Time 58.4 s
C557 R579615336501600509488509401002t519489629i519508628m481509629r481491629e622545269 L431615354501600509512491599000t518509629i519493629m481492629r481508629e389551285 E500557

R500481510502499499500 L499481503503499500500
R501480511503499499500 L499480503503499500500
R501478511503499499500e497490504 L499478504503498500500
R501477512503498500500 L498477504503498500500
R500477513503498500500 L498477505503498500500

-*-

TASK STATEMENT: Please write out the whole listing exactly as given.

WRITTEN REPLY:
Time 58.4 s
C557 R579615336501600509488509401002t519489629i519508628m481509629r481491629e622545269 L431615354501600509512491599000t518509629i519493629m481492629r481508629e389551285 E500557

R500481510502499499500 L499481503503499500500
R501480511503499499500 L499480503503499500500
R501478511503499499500e497490504 L499478504503498500500
R501477512503498500500 L498477504503498500500
R500477513503498500500 L498477505503498500500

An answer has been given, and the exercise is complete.